Objectives: MicroRNAs (miRNAs) are widely known for their function as regulators of gene expression via translational repression. Polymorphisms in miRNAs have been shown to affect the regulatory capacity of miRNAs by influencing miRNA processing and/or miRNA-mRNA interactions. The purpose of this study was to investigate the association between 7 single nucleotide polymorphisms (SNPs) commonly found in precursor miRNA (pre-miRNA) and primary miRNA (pri-miRNA) sequences and the recurrence of disease in patients who underwent a complete resection of non-small cell lung cancer (NSCLC).
Methods: Five SNPs found in pre-miRNAs (rs11614913/miR-196a2, rs2910164/miR-146a, rs6505162/miR-423, rs2289030/miR-492, and rs895819/miR-27a) and 2 SNPs found in pri-miRNAs (rs7372209/miR-26a-1 and rs213210/miR-219-1) were genotyped in 388 patients with NSCLC.

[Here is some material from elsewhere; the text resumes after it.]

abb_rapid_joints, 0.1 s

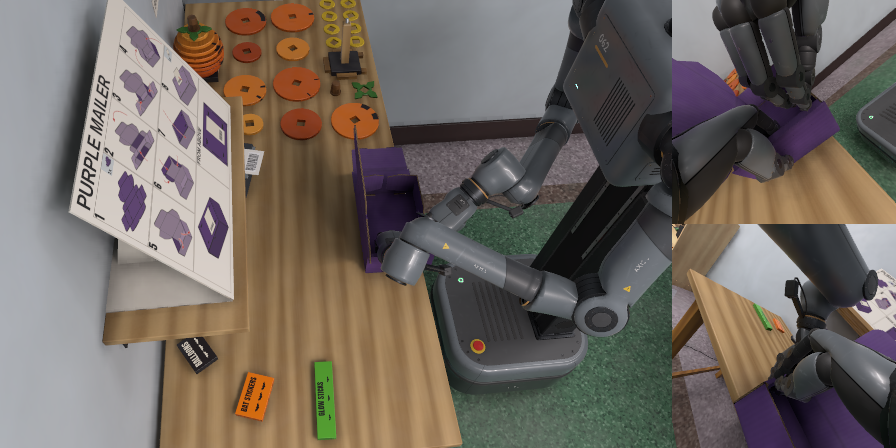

Results: Among 388 patients, variants of the rs2910164 SNP were significantly associated with recurrence-free survival (RFS) (P = .016, log-rank test). When the results were subdivided by the tumor stage, variants of the rs2910164 and rs11614913 SNPs positively correlated with a better RFS (adjusted hazard ratio [HR], 0.48; 95% confidence interval [CI], 0.28-0.80; adjusted HR, 0.60; 95% CI, 0.38-0.94, respectively) in patients with stage II and stage III disease. Moreover, RFS significantly improved in patients with higher numbers of variant alleles in the rs2910164 and rs11614913 SNPs.
Conclusions: Our findings suggest that polymorphisms in the rs2910164 of miR-146a and the rs11614913 of miR-196a2 are associated with prognosis in patients with completely resected NSCLC.